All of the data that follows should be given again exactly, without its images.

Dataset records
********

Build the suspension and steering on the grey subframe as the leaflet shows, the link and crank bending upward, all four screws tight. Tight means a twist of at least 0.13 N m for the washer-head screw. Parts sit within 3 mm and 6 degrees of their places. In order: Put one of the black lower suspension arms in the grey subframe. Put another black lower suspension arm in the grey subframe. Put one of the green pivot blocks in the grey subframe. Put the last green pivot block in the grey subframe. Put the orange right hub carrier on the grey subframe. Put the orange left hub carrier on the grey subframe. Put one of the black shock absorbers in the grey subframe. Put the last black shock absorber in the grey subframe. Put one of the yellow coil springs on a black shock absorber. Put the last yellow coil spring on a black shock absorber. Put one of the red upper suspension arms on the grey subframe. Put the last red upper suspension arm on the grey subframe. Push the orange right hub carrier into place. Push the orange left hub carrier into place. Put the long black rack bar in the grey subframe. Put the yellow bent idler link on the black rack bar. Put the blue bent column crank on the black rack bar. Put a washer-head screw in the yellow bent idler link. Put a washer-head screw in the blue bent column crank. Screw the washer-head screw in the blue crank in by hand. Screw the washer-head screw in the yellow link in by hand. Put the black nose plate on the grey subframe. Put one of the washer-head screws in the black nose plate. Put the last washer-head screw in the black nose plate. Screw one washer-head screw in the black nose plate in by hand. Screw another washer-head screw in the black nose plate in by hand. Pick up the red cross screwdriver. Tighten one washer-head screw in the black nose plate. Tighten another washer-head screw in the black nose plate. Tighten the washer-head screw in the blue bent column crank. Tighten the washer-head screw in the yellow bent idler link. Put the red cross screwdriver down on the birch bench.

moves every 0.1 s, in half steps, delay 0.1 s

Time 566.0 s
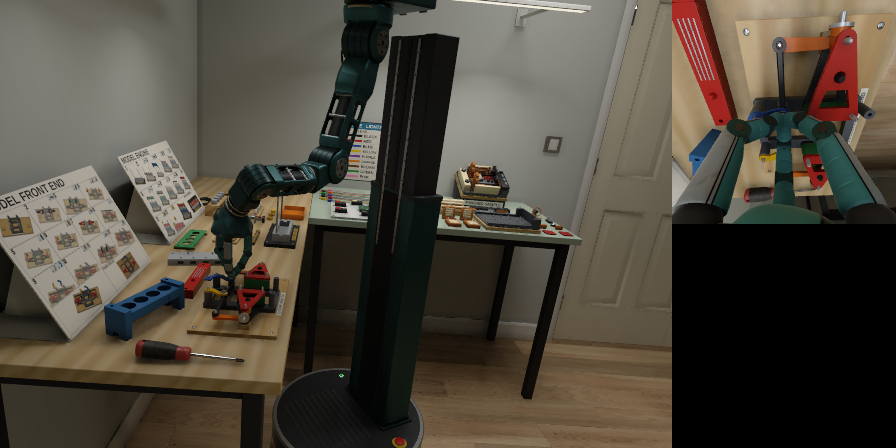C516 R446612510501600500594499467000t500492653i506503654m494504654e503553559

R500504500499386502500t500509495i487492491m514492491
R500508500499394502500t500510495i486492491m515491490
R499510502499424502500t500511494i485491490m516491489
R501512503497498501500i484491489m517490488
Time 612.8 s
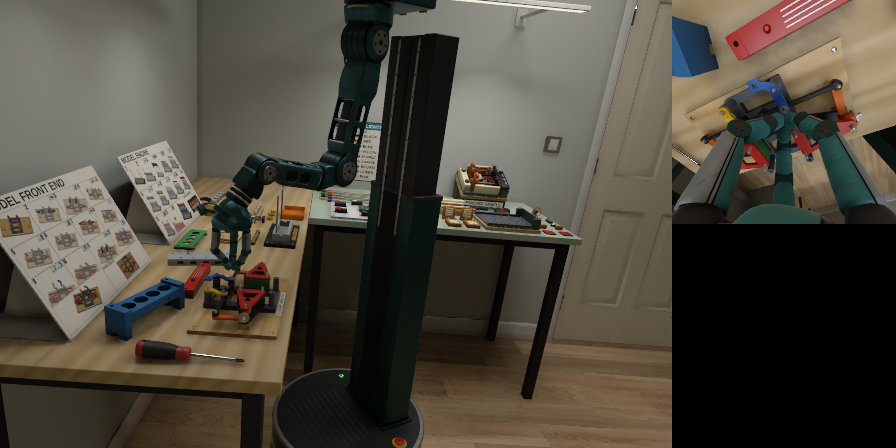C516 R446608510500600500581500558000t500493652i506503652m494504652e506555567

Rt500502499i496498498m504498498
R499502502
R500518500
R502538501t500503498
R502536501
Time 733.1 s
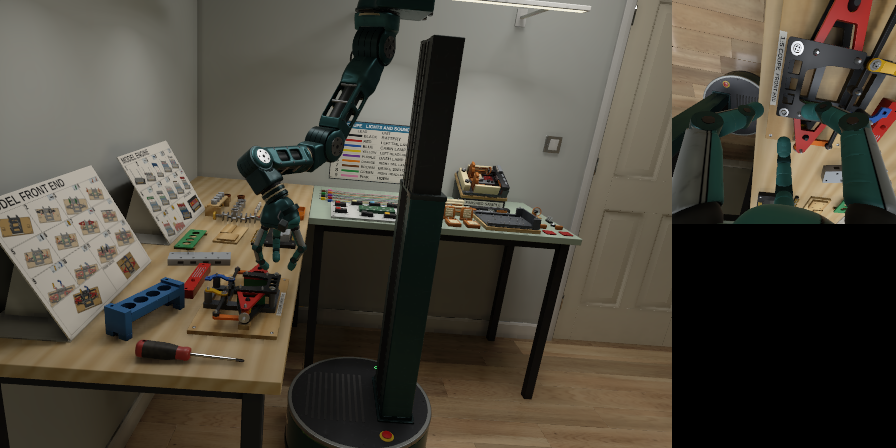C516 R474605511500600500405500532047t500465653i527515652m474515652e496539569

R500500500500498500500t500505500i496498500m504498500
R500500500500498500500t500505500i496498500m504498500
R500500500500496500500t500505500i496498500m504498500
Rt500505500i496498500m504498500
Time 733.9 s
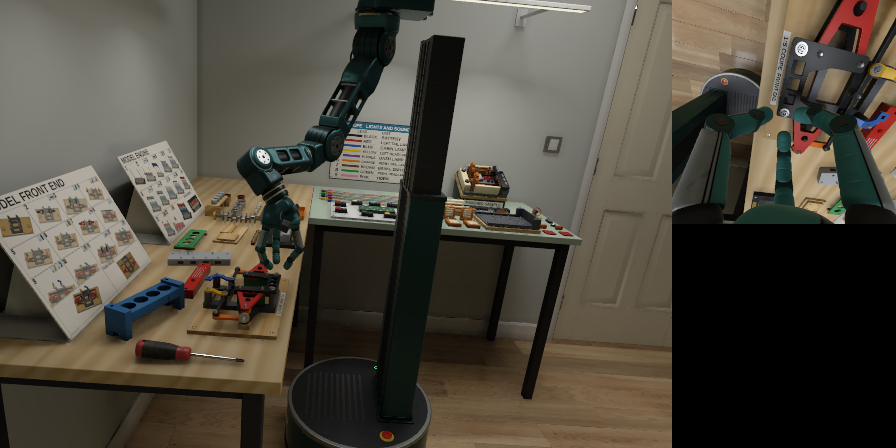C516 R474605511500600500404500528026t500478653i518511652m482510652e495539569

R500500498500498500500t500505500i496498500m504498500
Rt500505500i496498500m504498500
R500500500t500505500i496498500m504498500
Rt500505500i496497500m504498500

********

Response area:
Build the suspension and steering on the grey subframe as the leaflet shows, the link and crank bending upward, all four screws tight. Tight means a twist of at least 0.13 N m for the washer-head screw. Parts sit within 3 mm and 6 degrees of their places. In order: Put one of the black lower suspension arms in the grey subframe. Put another black lower suspension arm in the grey subframe. Put one of the green pivot blocks in the grey subframe. Put the last green pivot block in the grey subframe. Put the orange right hub carrier on the grey subframe. Put the orange left hub carrier on the grey subframe. Put one of the black shock absorbers in the grey subframe. Put the last black shock absorber in the grey subframe. Put one of the yellow coil springs on a black shock absorber. Put the last yellow coil spring on a black shock absorber. Put one of the red upper suspension arms on the grey subframe. Put the last red upper suspension arm on the grey subframe. Push the orange right hub carrier into place. Push the orange left hub carrier into place. Put the long black rack bar in the grey subframe. Put the yellow bent idler link on the black rack bar. Put the blue bent column crank on the black rack bar. Put a washer-head screw in the yellow bent idler link. Put a washer-head screw in the blue bent column crank. Screw the washer-head screw in the blue crank in by hand. Screw the washer-head screw in the yellow link in by hand. Put the black nose plate on the grey subframe. Put one of the washer-head screws in the black nose plate. Put the last washer-head screw in the black nose plate. Screw one washer-head screw in the black nose plate in by hand. Screw another washer-head screw in the black nose plate in by hand. Pick up the red cross screwdriver. Tighten one washer-head screw in the black nose plate. Tighten another washer-head screw in the black nose plate. Tighten the washer-head screw in the blue bent column crank. Tighten the washer-head screw in the yellow bent idler link. Put the red cross screwdriver down on the birch bench.

moves every 0.1 s, in half steps, delay 0.1 s

Time 566.0 s
C516 R446612510501600500594499467000t500492653i506503654m494504654e503553559

R500504500499386502500t500509495i487492491m514492491
R500508500499394502500t500510495i486492491m515491490
R499510502499424502500t500511494i485491490m516491489
R501512503497498501500i484491489m517490488
Time 612.8 s
C516 R446608510500600500581500558000t500493652i506503652m494504652e506555567

Rt500502499i496498498m504498498
R499502502
R500518500
R502538501t500503498
R502536501
Time 733.1 s
C516 R474605511500600500405500532047t500465653i527515652m474515652e496539569

R500500500500498500500t500505500i496498500m504498500
R500500500500498500500t500505500i496498500m504498500
R500500500500496500500t500505500i496498500m504498500
Rt500505500i496498500m504498500
Time 733.9 s
C516 R474605511500600500404500528026t500478653i518511652m482510652e495539569

R500500498500498500500t500505500i496498500m504498500
Rt500505500i496498500m504498500
R500500500t500505500i496498500m504498500
Rt500505500i496497500m504498500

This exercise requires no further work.